Modes d’accueil : « Pas de bébés à la consigne », prêt à se mobiliser contre les futures ordonnances

Le collectif  Pas de bébés à la consigne  est inquiet. Ses membres se sont réunis suite à l’amendement sur les modes d’accueil de la petite enfance déposé par le gouvernement au projet de loi « pour un Etat au service d’une société de confiance ». Ils alertent sur les risques liés aux futures ordonnances qui en découleront.

Comme nous l’expliquions, cet amendement prévoit que, par ordonnance, un certain nombre de simplifications, mises en cohérence des législations applicables ou dérogations puissent être expérimentées pour une durée de 2 à 5 ans. Tout comme la mise en place de guichets uniques administratifs pour faciliter les démarches des gestionnaires ou porteurs de projets.
Selon Pas de bébés à la consigne, « la procédure choisie, le contenu de ce projet, le contexte de sa présentation ne présagent rien de bon ». Et dans un communiqué publié aujourd’hui, le Collectif argumente point par point pour expliciter sa méfiance voire sa défiance.

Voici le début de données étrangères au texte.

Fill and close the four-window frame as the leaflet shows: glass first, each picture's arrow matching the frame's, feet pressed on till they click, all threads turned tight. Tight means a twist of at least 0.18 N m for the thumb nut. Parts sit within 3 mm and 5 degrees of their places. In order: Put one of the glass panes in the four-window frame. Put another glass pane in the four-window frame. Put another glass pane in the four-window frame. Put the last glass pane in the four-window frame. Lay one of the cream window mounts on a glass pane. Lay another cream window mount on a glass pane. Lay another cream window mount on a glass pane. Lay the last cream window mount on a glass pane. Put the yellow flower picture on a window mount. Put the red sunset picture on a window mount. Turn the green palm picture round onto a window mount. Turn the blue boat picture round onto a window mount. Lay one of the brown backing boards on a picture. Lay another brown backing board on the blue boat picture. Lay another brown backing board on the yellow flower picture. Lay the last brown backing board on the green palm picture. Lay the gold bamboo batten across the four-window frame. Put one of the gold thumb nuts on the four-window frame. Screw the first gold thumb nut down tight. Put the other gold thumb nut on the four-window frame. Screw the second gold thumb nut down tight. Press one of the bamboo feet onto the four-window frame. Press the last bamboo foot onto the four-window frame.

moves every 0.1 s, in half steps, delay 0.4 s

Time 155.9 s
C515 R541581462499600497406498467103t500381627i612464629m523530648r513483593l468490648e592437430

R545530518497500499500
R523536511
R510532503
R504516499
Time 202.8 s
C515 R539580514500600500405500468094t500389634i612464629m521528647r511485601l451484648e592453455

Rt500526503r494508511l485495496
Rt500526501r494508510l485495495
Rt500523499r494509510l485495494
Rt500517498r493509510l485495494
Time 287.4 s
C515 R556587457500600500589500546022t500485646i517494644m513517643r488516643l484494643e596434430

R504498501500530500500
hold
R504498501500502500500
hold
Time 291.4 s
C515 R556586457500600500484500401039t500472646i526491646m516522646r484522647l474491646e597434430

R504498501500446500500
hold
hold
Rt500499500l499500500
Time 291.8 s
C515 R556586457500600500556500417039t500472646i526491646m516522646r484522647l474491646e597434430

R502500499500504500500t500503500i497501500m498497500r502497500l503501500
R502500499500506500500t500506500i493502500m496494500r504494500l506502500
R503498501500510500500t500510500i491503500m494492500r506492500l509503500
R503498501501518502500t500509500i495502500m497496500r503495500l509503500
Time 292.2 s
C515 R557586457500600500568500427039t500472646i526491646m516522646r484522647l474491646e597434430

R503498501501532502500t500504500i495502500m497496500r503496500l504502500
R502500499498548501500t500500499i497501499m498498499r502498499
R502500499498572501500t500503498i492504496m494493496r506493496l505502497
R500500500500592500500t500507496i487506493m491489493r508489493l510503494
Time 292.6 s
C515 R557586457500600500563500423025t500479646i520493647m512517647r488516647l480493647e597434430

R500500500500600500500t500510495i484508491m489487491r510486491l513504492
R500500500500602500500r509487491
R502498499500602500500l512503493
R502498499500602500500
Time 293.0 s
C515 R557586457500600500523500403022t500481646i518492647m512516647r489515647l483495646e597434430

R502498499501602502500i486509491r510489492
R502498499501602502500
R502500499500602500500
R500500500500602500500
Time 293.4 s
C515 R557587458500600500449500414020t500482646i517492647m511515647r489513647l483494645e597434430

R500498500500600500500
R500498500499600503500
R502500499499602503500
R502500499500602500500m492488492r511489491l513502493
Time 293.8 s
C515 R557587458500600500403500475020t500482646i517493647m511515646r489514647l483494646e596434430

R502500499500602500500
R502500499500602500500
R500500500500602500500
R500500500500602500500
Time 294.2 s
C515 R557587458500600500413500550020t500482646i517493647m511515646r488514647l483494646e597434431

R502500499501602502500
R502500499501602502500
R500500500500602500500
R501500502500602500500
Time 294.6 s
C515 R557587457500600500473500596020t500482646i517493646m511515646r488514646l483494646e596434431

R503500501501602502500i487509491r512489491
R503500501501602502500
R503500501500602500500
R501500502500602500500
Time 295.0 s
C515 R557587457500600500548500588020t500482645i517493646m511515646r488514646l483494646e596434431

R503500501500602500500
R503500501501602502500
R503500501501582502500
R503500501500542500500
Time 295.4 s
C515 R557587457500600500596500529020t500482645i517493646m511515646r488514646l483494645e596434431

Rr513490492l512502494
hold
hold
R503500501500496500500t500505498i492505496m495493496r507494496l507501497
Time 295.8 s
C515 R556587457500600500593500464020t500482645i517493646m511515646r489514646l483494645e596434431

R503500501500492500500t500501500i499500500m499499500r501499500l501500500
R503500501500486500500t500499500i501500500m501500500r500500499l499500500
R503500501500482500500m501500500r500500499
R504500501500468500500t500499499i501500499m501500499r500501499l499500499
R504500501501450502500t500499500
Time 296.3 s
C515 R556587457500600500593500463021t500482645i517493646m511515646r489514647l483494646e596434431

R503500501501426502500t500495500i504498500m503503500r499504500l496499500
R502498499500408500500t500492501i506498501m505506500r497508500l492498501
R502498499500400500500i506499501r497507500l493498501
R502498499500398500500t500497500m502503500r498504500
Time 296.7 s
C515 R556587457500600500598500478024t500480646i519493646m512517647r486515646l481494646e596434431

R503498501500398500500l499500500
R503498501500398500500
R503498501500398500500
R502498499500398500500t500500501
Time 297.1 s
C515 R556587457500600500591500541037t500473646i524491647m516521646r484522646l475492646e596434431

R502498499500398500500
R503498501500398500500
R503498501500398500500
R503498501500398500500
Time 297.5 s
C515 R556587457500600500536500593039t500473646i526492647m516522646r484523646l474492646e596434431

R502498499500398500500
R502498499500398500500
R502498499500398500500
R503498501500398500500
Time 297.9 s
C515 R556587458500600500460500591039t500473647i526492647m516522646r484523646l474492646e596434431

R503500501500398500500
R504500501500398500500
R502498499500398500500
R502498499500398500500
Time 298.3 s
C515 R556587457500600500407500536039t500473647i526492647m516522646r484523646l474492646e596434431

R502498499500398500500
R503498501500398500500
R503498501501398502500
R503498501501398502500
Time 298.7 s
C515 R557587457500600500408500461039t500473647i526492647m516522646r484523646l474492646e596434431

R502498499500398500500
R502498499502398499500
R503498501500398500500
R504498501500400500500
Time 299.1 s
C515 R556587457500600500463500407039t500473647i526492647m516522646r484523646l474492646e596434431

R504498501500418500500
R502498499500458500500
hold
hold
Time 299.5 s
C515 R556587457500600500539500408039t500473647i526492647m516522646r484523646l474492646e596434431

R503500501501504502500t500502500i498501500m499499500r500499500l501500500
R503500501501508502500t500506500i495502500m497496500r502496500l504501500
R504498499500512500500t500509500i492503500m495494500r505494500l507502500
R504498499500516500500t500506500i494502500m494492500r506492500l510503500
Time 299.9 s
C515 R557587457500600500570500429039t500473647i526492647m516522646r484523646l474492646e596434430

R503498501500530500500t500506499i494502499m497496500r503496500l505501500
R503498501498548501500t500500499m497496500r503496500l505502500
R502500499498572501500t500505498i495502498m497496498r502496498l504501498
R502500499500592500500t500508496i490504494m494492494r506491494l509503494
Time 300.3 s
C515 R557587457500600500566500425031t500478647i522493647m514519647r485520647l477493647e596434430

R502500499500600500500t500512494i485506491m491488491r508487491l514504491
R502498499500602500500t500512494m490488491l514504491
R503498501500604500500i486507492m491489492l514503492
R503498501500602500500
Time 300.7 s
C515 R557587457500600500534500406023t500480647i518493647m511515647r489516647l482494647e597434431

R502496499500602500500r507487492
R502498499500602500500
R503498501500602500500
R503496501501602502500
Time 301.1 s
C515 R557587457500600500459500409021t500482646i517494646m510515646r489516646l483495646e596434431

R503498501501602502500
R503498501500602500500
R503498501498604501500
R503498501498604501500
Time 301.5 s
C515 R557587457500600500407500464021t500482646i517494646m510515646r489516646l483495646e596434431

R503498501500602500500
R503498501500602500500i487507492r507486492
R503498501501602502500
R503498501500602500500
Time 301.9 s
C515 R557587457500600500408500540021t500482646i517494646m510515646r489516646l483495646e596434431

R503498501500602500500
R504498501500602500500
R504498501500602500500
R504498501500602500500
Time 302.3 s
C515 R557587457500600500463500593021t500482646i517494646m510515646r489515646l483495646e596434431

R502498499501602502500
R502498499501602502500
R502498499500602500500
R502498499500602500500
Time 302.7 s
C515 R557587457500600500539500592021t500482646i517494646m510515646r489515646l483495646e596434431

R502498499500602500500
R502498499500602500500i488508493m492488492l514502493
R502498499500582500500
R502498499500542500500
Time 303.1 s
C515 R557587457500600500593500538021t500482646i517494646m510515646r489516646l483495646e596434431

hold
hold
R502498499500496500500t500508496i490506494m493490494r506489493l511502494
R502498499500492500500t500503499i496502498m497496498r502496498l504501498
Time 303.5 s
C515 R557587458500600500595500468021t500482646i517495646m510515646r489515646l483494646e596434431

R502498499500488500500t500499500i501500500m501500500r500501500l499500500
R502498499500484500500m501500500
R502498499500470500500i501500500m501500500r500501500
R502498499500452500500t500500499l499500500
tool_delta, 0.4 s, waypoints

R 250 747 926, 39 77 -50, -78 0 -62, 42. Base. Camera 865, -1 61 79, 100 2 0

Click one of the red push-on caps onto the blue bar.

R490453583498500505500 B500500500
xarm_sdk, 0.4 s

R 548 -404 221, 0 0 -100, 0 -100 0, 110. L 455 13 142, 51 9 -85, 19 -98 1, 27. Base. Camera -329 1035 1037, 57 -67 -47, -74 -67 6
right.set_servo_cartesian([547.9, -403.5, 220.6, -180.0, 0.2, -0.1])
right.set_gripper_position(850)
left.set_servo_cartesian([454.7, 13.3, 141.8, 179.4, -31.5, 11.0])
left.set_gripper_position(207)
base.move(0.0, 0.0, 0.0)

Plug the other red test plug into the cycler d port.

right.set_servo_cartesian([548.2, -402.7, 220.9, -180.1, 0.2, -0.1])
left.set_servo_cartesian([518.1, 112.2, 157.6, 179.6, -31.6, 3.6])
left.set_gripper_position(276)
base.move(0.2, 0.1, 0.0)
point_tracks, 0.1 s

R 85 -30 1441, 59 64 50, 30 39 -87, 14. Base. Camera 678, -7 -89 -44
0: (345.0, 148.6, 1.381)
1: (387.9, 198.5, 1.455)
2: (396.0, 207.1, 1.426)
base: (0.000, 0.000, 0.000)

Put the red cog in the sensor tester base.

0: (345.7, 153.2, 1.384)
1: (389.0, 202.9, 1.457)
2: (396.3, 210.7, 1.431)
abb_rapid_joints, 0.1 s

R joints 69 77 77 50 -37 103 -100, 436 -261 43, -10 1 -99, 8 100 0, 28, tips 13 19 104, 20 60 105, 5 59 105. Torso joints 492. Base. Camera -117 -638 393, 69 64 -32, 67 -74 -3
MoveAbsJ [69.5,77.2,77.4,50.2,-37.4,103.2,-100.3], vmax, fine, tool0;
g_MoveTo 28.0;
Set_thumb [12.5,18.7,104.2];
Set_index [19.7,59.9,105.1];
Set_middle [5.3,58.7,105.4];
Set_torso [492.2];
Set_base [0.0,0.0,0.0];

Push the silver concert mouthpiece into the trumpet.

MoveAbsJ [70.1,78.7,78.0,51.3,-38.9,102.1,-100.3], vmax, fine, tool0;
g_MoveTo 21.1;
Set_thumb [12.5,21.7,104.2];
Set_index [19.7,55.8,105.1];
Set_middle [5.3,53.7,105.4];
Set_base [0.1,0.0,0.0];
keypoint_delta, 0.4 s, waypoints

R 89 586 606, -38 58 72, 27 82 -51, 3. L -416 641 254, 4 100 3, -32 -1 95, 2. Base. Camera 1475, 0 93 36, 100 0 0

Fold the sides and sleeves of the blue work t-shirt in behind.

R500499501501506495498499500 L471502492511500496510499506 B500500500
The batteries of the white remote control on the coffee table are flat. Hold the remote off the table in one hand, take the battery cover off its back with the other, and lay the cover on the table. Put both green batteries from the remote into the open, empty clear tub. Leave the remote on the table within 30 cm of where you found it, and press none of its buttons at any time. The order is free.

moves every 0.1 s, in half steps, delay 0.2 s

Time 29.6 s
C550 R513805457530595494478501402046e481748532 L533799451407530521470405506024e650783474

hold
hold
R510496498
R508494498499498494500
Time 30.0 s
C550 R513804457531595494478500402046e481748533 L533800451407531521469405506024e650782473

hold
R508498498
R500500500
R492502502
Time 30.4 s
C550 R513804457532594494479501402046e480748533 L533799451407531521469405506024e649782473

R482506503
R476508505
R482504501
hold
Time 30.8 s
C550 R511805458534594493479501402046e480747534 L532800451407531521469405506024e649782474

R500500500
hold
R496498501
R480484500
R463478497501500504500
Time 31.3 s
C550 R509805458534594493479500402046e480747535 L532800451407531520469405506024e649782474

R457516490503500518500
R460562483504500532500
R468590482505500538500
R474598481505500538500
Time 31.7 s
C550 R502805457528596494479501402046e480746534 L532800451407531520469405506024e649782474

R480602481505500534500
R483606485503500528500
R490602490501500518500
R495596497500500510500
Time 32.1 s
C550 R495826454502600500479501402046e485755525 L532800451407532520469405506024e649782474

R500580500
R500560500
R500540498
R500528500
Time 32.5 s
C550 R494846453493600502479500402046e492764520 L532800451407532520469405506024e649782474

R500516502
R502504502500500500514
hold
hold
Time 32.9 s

Risque d’appauvrissement des normes  
Il relève que « l’imprécision du texte dont on ne sait pas exactement quelles normes et quelles dérogations sont visées, ouvre le champ à de multiples déclinaisons opérationnelles en termes de compétences et de gouvernance sur l’ensemble du secteur de la petite enfance ». Il s’inquiète particulièrement que « la possibilité s’ouvre notamment de déroger, sous prétexte d’enjeux locaux, jusqu’aux normes d’encadrement des enfants ou de qualifications professionnelles des accueillants au nom de « garanties équivalentes ». Ceci alors même qu’aujourd’hui ces normes ne sont dans les faits pas toujours respectées ». Enfin, vu le contexte budgétaire, il craint que « les dérogations et les mesures de simplification annoncées se traduisent par une dégradation de nombreuses normes régissant l’accueil collectif comme l’accueil individuel, au détriment de la qualité des modes d’accueil et de l’intérêt de l’enfant et des familles. »

Dans ces conditions, le Collectif appelle les professionnels de la petite enfance et les famille à rester en alerte et à se préparer à la mobilisation qui sera nécessaire si ses craintes se confirment.